Step 3: Create the mount point.
edit the /etc/exports file. add the following line,

# /etc/exports: NFS file systems being exported. See exports(5).
/mnt/ps4000e/home 10.0.0.0/255.255.255.0(fsid=0,rw,async,insecure,no_subtree_che
ck,no_root_squash)

The option insecure is important here because the NFS/RDMA client does not use a reserved port.

Step 4: Load necessary modules.
On the server node, svcrdma is needed. On the client node, xprtrdma is needed. I added them into the /etc/init.d/nfs script file. Put the following sentences into an appropriate place in the init.d file.

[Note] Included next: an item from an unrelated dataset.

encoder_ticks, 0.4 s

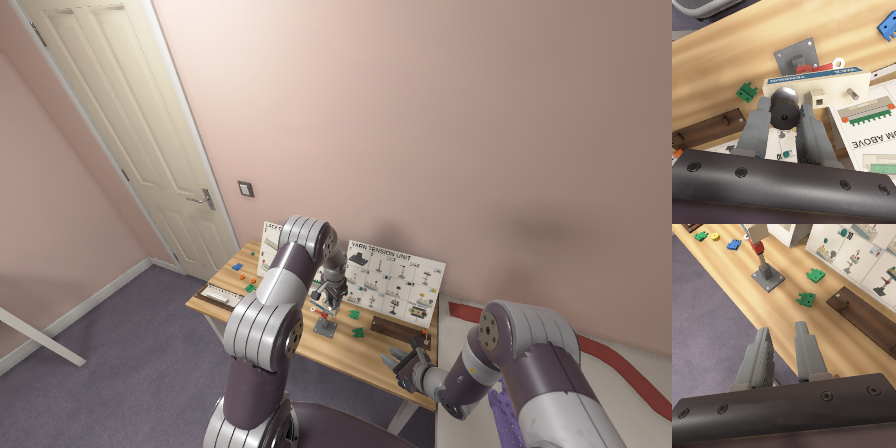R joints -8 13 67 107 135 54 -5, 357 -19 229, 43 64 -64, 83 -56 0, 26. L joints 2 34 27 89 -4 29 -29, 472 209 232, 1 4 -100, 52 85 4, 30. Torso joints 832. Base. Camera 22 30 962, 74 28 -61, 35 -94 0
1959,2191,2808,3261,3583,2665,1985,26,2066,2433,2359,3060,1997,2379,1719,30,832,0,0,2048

# svcrdma: server-side module for NFS/RDMA
# xprtrdma: client-side module for NFS/RDMA
/sbin/modprobe svcrdma > /dev/null 2>&1
/sbin/modprobe xprtrdma > /dev/null 2>&1

Remember to unload them when stopping the services. Or add corresponding rmmod commands into the script.

Step 5: Instruct the server to listen on the RDMA transport.

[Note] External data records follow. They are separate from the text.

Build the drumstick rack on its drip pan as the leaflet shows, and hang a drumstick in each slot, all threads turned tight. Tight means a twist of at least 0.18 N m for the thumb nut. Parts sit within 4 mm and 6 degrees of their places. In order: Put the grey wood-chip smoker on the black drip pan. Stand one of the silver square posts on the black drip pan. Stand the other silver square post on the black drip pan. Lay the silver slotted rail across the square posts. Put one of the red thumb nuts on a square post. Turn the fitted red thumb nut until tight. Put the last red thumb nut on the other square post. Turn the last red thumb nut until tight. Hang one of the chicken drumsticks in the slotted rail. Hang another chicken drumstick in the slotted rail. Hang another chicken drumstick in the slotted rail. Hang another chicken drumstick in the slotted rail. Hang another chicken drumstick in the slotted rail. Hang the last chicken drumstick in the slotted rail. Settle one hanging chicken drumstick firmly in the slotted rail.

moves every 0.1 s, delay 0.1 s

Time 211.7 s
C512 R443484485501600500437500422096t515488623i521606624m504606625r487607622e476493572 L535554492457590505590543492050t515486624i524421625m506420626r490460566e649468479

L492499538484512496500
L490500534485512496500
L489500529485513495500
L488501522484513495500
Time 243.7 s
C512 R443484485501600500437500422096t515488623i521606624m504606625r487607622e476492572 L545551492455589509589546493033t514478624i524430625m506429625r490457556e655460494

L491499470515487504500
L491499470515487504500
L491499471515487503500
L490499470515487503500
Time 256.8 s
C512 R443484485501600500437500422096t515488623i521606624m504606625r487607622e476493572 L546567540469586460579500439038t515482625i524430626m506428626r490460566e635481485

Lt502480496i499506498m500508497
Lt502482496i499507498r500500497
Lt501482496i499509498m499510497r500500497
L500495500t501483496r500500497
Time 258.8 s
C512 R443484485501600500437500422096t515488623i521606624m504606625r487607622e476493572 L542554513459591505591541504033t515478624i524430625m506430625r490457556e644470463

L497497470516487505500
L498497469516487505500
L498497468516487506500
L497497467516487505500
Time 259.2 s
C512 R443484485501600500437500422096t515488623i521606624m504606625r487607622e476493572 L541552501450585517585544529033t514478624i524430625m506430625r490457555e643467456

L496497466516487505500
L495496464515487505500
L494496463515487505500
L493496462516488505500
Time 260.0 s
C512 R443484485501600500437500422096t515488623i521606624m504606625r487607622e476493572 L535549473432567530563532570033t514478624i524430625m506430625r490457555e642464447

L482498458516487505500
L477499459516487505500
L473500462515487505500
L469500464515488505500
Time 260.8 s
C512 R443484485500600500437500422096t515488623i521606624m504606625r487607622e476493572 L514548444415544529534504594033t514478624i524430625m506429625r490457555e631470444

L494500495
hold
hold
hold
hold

echo "rdma 20049" > /proc/fs/nfsd/portlist

I added it into the nfs script as well.

Step 6: Start the NFS service

/etc/init.d/nfs start

Or add the script to the default run level.

rc-update add nfs default

Step 7. Mount the file system on the client node.
First, ensure that the module xprtrdma has been loaded.

modprobe xprtrdma

Then, use the following command to mount the NFS/RDMA server:

mount -o rdma,port=20049 10.0.0.1:/mnt/ps4000e/home /mnt/ps4000e/home

To verify that the mount is using RDMA, run cat /proc/mounts to check the proto field.
Alternatively for automatic mounting during the boot-up, add the following record to the file /etc/fstab.

10.0.0.1:/mnt/ps4000e/home /mnt/ps4000e/home nfs _netdev,proto=rd
ma,port=20049 0 2

Use the init.d script netmount to mount the NFS/RDMA server.